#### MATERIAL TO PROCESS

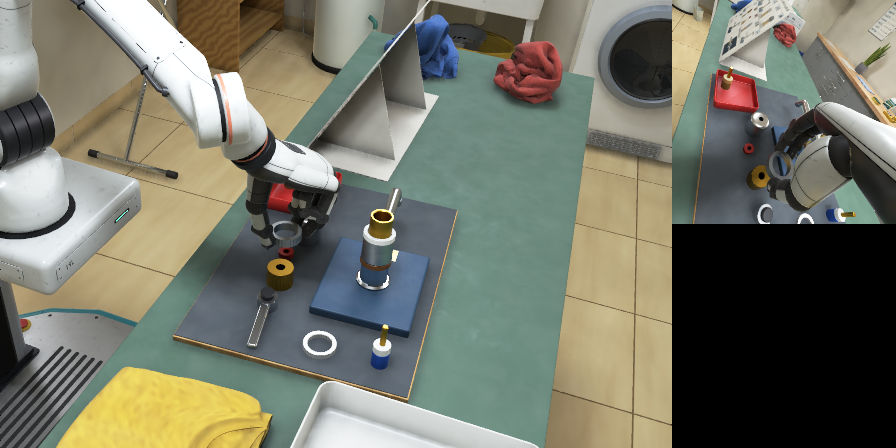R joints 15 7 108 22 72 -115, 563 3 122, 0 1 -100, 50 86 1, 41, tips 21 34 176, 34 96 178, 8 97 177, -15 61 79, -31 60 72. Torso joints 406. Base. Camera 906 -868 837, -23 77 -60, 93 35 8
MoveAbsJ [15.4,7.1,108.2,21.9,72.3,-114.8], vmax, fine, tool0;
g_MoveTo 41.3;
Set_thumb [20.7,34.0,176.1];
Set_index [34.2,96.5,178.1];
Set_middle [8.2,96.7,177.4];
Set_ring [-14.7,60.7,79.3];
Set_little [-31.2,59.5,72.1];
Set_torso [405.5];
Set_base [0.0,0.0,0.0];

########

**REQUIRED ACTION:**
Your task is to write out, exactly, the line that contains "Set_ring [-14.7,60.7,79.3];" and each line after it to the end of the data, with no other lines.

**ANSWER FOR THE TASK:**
Set_ring [-14.7,60.7,79.3];
Set_little [-31.2,59.5,72.1];
Set_torso [405.5];
Set_base [0.0,0.0,0.0];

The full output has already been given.